Alan Thwaits at eChannelLine discusses RPD (Recurrent Pattern Detection) and its potential to stopping spam (or I should say "reducing" spam since the goal on their part is to reduce it by 95%).
The report identified three main criteria for anti-spam solutions: the need to block 94 to 95 per cent of spam; the ability to trace spam in the first few minutes of an outbreak; and the ability to block spam regardless of the language or dialects used.Commtouch's RPD technology wins on all three counts, according to Oren Drori, the company's director of product marketing.
"Instead of looking at the content of each message, like other anti-spam technologies, RPD looks at the Internet as a whole," he explained. "It looks for recurrences of patterns in huge amounts of mail. If you can trace the repetitive pattern, you can block the spam."
Commtouch's anti-spam detection center monitors approximately 30 to 40 million messages a day, which Drori said is a representative sample of the Internet itself.
It sounds as if it works by monitoring a distributed selection of mail off of the net, regardless of location or language (I would imagine ideally spanning many countries and areas), for patterns that show up in N number of messages. If that N value is sufficiently large, then it marks that signature as "spam" and then all clients that see that will react accordingly.
I could be misunderstanding the technology and/or the methods used, but it sounds an awful lot like CloudMark's SpamNet, which in my experience is slow to catch on.
Perhaps this is different enough to actually work quite well, I don't know.
Posted by Eric at May 9, 2004 10:17 PM
| TrackBack
Hey, I just report what I see - I didn't say I thought it worked well.
I would imagine they likely look at the headers and then look for X% of the e-mail being recurring - not so little so as to be triggered by a signature, and not so much so as to be fooled by the random text.
I would assume (hope) that there is more to it than that, but I haven't seen a full white paper on it - not sure if one is freely available since it is a commercial product.
Posted by: Eric at May 10, 2004 09:01 PM
Hallo friends!

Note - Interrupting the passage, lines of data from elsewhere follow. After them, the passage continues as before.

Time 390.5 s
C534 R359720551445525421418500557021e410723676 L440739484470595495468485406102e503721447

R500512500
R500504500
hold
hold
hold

Really nice place here. I found a lot of interesting stuff all around. Just what I was looking for. Great joy!
I hate spam!!!
Posted by: Soey Farina at September 3, 2004 05:32 AM
i thought that a lot of anit-spam technologies on the isp end did this anyway?
a lot of spam emails just generate random content and gibberish onto the end of emails, or just add extra punctuation and letters to bypass them.
"It looks for recurrences of patterns in huge amounts of mail"
so it still looks at the content of each message, but what if an individual quoted from one of the emails, would that email not get through and would that be classed as a spam email?
if it's looking at such a large area, then couldn't their results get diluted by the vast amounts of varying letters in each spam message? i suppose they would check the source also?
Posted by: flump at May 10, 2004 07:48 PM